Milton Friedman and the Back Door to Socialism

Fifty-two years ago, economist Milton Friedman published a prophetic warning. Writing for the New York Times , he identified a growing threat to free societies: executives who, instead of focusing on profit, spend other people’s money “responsibly Social”. Friedman was emphatic: the companies that followed this path weren’t just well-meaning and deluded; they financed an insidious attack on capitalism itself. Soft-hearted capitalists were dragging the economy down a road that can only lead to socialism. featherweight columnist who tried to affect indignation. Within six years, he would win a Nobel in economics. Five decades later, it would be hard to deny that Friedman had sniffed something out. stakeholder capitalism has gone from a niche concern to a mainstream fashion. It is celebrated with pomp and ceremony by the Business Roundtable and top investment fund managers, including Larry Fink of BlackRock. ESG’s rent-seeking gang is swimming in more cash than a cabaret during the Gold Rush, while ambitious Republicans prey on the excesses of “lacerating capital” . But many do not see the greater threat.

It may be easier today to assess how corporate social responsibility risks making them less efficient while channeling resources to unpopular causes on the left, but Friedman saw a much bigger problem. He saw in stakeholder capitalism a “fundamentally subversive doctrine” that could drive a free society off a cliff. This was the nightmare he staked his reputational capital on to warn against.

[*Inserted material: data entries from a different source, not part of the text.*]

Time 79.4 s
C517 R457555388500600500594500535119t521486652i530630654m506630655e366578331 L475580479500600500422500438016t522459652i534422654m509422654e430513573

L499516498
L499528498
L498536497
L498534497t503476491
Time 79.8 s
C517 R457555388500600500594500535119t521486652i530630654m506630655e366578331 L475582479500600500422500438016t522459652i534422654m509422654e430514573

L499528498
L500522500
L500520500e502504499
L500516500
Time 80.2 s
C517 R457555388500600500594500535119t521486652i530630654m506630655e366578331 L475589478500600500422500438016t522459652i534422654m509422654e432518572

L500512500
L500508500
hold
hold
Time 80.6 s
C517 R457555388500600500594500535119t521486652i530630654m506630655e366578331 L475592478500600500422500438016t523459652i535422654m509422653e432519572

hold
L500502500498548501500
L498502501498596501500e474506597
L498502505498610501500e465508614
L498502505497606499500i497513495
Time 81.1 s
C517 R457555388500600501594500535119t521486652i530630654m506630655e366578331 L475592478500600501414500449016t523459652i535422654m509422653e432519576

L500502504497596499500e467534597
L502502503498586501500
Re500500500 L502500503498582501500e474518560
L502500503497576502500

To assess this warning, it is useful to turn to his book ‘Capitalism and Liberty’, quoted by him in the article. It had been published eight years earlier and is based on a series of lectures given at Wabash College during the year of 1956. This shows that the issue was not a passing concern for Friedman, but rather an issue he had been very concerned about fourteen years of writing the New York Times article. And, as he notes in both the article and the book, his skepticism was shared by Adam Smith, who, in ‘The Wealth of Nations,’ wrote of the businessman who, “seeking his own interest, often promotes the interest of others.” society more effectively than when he actually seeks to promote it.”

The core of Friedman’s objection is simple: in our society, “individuals own fundamentals of property”. The doctrine of social responsibility nullifies ownership in favor of collective goals. Making companies, instead of the State, the arm of the collective “social good” gives the impression of avoiding political collectivism. But this is an illusion. Corporate social responsibility is a harsh detour from the capitalist highway. It leads down a corporate road that may be picturesque, but it leads to socialism.

This road starts with turning businesses into a kind of slush fund to fund activists who are too radical to succeed through political campaigns. As Friedman says, corporate social responsibility is a shortcut to a type of taxation without representation. “Those who defend the taxes and expenditures in question have failed to persuade the majority of their fellow citizens to act in this direction [e] they want to achieve with undemocratic expedients what they did not achieve with democratic expedients.”

Half a century after Friedman’s article, we are beginning to wake up to this illiberal state of affairs. Indeed, Andrew Stuttaford recently wrote for Capital Matters showing how business and investment managers are “using other people’s money to push for societal change that, in a democracy, is best decided by an elected legislature.”

Politicians like Ron DeSantis are taking the opportunity to denounce the agenda of companies, from Disney to Ben & Jerry’s, and seek to steer companies in a direction more palatable to their constituents. But it is not a panacea. At least it serves to mark an acceleration towards the road of political collectivism.

It doesn’t matter which side politics is on, if we keep going in the wrong direction. Asking businesses to reflect the values ​​of their constituents rather than focusing on making money is to fail in an attempt to evade the lines of corporate social responsibility.

The lie at the bottom of this doctrine, as Friedman understood it, is that these decisions are uncontroversial. Its advocates rely on the vague public instinct that big business knows the right thing to do and choose another course out of greed—or progressive indoctrination. But, as Friedman noted, and our polarized times confirm, “one man’s good is another man’s evil.” He asks in ‘Capitalism and Liberty’: “Can self-selected individuals decide what the social interest is?” Of course, our entire democratic enterprise is screaming “no” at the top of its lungs. This, at least, is one thing the Democratic and Republican states can agree on; and that’s what politics is for. But politicized companies, however democratic, are not good for anyone.

Friedman says that stakeholder capitalism professes “that collectivist ends can be achieved without collectivist means.” This is your fatal illusion. When people see how much corporate power has been seized by political activists, they will inevitably demand the right to political oversight expected in other spheres, and in doing so, they will throw capitalism away. “If businessmen are civil servants rather than employees of their stakeholders, then in a democracy they will sooner or later be chosen by public techniques of an election or nomination.” And so our charming little road — which seemed far more pleasant than the aggressive and profitable highway of capitalism — reaches its destination. of proprietary individuals go together. Republicans need to understand this and get their constituents back down the highway of capitalist individualism. We are already in the wrong direction. Pursuing business politicization from the right will only sink the accelerator.

©2022 National Review. Published with permission. Original in English.